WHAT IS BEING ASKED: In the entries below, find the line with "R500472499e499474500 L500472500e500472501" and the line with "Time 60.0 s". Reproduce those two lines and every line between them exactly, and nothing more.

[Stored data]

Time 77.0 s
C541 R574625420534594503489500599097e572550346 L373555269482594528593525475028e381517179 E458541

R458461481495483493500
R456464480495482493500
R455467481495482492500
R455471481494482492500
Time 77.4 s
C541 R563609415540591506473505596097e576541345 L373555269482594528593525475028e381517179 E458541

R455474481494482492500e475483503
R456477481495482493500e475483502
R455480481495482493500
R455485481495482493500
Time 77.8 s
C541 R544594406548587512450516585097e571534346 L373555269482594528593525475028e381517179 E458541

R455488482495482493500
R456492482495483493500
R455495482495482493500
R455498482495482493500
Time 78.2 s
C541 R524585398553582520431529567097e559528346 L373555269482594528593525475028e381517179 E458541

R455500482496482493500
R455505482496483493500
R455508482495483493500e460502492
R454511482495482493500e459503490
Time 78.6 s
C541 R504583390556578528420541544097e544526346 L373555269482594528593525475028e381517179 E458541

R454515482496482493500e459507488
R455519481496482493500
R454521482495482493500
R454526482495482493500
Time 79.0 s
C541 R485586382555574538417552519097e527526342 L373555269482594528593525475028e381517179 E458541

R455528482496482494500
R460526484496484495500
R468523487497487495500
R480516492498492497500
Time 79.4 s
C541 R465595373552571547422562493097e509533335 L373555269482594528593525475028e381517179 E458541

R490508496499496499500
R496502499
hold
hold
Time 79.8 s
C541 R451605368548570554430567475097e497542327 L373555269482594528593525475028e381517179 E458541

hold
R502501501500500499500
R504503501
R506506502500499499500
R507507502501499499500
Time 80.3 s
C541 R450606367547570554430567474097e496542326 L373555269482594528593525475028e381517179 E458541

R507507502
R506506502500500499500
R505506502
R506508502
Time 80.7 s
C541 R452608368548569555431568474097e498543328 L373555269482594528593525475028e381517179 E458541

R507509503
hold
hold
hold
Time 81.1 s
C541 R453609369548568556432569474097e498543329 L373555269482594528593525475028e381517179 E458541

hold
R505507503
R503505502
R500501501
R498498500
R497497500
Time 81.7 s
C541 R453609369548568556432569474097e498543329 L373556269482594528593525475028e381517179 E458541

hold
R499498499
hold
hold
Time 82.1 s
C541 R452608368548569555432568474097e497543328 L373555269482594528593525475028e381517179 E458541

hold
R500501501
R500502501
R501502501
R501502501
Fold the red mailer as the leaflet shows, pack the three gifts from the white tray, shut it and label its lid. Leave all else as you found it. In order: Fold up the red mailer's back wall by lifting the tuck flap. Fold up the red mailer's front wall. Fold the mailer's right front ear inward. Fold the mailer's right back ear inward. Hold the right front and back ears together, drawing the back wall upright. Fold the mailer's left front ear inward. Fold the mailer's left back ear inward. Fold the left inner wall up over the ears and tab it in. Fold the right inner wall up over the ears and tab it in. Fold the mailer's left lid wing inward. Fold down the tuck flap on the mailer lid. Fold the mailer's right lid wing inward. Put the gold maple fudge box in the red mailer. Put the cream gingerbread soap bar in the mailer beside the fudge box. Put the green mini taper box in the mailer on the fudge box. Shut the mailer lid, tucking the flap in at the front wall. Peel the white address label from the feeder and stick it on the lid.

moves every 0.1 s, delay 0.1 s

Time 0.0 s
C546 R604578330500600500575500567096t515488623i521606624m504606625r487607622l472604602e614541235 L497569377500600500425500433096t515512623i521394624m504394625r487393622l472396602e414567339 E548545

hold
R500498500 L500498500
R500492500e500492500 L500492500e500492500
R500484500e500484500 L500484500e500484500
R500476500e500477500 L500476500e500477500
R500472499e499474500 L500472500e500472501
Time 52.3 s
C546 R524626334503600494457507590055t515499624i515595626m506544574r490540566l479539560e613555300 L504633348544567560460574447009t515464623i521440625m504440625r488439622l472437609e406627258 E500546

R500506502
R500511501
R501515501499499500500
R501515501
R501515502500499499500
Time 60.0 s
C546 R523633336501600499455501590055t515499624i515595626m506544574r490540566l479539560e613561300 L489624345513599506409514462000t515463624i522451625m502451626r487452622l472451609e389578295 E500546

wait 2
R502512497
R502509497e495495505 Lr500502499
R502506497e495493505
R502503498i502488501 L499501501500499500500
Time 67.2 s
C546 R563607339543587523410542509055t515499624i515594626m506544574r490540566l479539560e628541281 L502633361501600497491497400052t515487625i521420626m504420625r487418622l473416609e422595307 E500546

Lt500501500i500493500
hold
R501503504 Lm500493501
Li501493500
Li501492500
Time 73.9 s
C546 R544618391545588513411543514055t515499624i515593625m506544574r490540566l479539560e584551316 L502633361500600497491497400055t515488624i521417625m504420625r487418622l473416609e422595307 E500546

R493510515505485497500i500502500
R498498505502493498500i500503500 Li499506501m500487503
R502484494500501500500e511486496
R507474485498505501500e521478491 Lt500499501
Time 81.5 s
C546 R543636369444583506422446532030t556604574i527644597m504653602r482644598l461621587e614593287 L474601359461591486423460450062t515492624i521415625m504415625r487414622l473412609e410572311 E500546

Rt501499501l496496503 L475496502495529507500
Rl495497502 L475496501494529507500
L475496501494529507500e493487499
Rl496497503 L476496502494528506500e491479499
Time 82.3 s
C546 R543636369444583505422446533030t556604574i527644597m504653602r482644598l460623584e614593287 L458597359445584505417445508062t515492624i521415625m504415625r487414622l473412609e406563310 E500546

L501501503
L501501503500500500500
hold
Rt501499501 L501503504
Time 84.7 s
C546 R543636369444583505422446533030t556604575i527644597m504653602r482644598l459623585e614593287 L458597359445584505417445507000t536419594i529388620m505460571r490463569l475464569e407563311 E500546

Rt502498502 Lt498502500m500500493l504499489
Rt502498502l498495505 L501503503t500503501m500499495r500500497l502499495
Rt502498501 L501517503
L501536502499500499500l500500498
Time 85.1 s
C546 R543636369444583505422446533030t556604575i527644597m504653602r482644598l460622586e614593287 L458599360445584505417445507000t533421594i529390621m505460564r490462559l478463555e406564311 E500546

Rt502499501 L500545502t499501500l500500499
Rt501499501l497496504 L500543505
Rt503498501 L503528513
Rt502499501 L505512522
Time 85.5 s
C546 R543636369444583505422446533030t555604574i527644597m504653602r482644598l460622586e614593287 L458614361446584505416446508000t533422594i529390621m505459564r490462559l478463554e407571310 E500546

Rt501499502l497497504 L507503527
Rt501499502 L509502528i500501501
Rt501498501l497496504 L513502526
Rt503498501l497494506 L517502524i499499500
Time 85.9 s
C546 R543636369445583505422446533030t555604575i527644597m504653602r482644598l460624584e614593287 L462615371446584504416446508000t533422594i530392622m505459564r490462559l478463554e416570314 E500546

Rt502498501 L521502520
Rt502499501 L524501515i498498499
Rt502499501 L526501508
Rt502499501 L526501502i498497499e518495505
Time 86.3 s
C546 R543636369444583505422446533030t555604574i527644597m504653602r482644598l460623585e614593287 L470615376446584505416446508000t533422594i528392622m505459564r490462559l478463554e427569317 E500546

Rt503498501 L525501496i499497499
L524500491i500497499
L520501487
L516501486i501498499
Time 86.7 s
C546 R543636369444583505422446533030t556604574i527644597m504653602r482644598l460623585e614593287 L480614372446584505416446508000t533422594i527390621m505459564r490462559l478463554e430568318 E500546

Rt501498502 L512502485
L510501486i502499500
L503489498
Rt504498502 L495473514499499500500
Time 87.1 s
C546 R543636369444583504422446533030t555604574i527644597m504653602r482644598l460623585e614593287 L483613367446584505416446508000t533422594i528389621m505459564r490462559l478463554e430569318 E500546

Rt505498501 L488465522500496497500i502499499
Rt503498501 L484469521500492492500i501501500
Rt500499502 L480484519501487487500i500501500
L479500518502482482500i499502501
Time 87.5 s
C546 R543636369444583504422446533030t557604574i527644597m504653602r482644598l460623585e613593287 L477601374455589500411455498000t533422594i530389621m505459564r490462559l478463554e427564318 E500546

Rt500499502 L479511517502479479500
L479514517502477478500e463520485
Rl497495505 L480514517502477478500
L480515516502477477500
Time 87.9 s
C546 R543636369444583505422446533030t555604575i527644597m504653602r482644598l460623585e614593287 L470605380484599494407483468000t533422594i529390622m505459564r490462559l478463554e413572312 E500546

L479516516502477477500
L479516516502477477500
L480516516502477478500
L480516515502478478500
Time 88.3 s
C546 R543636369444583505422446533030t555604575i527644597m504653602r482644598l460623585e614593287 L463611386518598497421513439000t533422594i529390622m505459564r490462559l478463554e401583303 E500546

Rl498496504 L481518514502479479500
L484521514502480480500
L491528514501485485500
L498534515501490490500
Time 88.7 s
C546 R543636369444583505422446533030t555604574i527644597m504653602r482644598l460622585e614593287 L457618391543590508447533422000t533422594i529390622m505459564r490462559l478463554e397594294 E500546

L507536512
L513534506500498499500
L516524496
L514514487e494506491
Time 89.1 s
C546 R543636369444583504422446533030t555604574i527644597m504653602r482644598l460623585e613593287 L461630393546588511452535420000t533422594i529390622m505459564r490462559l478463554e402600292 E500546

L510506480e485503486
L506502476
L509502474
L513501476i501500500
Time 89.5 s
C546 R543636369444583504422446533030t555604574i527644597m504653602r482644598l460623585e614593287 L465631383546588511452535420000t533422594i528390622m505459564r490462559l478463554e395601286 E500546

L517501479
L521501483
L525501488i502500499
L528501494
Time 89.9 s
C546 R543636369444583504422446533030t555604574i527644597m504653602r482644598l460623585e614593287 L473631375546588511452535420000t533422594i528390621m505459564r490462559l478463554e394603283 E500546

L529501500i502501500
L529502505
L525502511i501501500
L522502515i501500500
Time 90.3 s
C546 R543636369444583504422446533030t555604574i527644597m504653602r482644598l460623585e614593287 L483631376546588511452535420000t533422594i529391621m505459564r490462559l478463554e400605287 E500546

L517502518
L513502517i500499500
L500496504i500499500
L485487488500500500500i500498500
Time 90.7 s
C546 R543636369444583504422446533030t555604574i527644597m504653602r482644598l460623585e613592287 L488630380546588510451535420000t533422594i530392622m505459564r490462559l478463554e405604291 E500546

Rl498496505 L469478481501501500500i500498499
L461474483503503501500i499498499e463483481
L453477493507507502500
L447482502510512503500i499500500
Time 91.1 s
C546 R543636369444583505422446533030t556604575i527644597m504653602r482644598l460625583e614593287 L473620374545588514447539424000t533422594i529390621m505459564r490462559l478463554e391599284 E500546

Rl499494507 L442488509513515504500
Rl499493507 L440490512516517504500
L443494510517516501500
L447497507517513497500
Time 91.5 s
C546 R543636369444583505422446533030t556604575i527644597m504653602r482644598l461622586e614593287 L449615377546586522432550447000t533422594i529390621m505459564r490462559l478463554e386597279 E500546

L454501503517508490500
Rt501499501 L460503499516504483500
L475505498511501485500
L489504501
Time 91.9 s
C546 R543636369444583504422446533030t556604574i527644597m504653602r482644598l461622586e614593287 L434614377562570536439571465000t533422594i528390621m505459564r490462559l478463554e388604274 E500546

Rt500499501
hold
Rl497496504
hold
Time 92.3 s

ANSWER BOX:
R500472499e499474500 L500472500e500472501
Time 52.3 s
C546 R524626334503600494457507590055t515499624i515595626m506544574r490540566l479539560e613555300 L504633348544567560460574447009t515464623i521440625m504440625r488439622l472437609e406627258 E500546

R500506502
R500511501
R501515501499499500500
R501515501
R501515502500499499500
Time 60.0 s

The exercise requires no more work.